Earlier this week, SEC Enforcement Director Margaret Ryan abruptly resigned, after the agency lost more than 800 employees over the past year, according to Office of Personnel Management data.
The attrition rate was more than 20% at the CFTC, which Chairman Michael Selig is currently running by himself while the four other commissioner seats remain vacant.
Democratic senators wrote to Selig last month, raising concerns about a report from Barron’s that the CFTC’s office in Chicago—a classic derivatives trading hub—now has no enforcement attorneys, down from 20 before Trump returned.
The CFTC, which is also pushing for more authority to regulate prediction markets, may be straining under its current headcount.
“They’ve got to start ramping up big time, not just lawyers, but consultants, experts, economists,” said Anthony Valenzuela, a partner at Davis Wright Tremaine LLP specializing in financial services regulation.
“At the end of the day, the SEC can’t do the CFTC’s work,” he said.
The CFTC declined to comment. The SEC didn’t respond to multiple comment requests.
Onshoring Crypto
By aligning, the SEC and CFTC are addressing a top item on the crypto industry’s wish list: clarifying which digital assets fall under which agency’s jurisdiction.
Most crypto assets and transactions—including digital commodities, collectibles, and token airdrops—don’t involve a “security” under Depression-era laws and won’t be regulated by the SEC, according to the agencies’ March 17 guidance.
“This is what regulatory agencies are supposed to do: draw clear lines in clear terms,” SEC Chairman Paul Atkins said in a press release.
The agencies said their moves complement legislation advancing in the US Senate that would codify similar changes.
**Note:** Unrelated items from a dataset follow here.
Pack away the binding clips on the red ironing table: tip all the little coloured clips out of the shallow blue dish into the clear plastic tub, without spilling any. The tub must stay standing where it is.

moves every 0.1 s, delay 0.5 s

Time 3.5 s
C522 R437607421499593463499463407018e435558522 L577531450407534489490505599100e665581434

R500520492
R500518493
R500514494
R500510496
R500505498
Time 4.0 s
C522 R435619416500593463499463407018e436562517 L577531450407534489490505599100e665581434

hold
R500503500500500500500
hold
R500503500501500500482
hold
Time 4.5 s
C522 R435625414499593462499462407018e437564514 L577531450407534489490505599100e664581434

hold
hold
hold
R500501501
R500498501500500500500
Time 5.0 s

The SEC under Atkins has also abandoned the Biden administration’s bid to police digital tokens for registration failures, an approach criticized by Trump-era officials and the crypto industry as “regulation by enforcement.”
The regulators emphasized this week that they want to help the crypto industry flourish in the US by minimizing regulatory requirements and reducing litigation risk.
“The Trump administration saw a lot of these US innovators and investors going to Dubai, going to Singapore, going to Europe to do business,” Valenzuela said. Coinbase, Gemini, and Ripple Labs are among the crypto businesses that have pursued licenses abroad.
Getting rid of regulatory overlap means “businesses aren’t going to have to hire two separate counsels, for example, to respond to these exams and enforcement actions,” he said.
Substituted Compliance
Atkins has touted a substituted compliance model, similar to when different jurisdictions deem their requirements satisfied by a company following a particular set of foreign regulations.
At his industry conference speech this month, he also likened combined supervision to a “super-app,” borrowing a tech industry term for a platform that integrates multiple services into one user interface.
“Applying that concept domestically would probably mean that you’re going to see the SEC and CFTC agreeing in some part that compliance with one agency’s particular framework is going to satisfy the overlapping requirements of the other,” said Sarah Razaq Sallis, a partner at Husch Blackwell who handles SEC examinations and cross-border matters.
“For firms that are dual registrants, like swap dealers and certain trading platforms, that has significant potential to reduce the duplicity of their regulatory obligations,” she said.
While previous attempts at harmonization focused on rulemaking, the agencies are also talking about changes in their day-to-day work policing crypto and other companies.
“Enforcement is actually where you’re going to see the most significant shift in coordination,” Sallis said.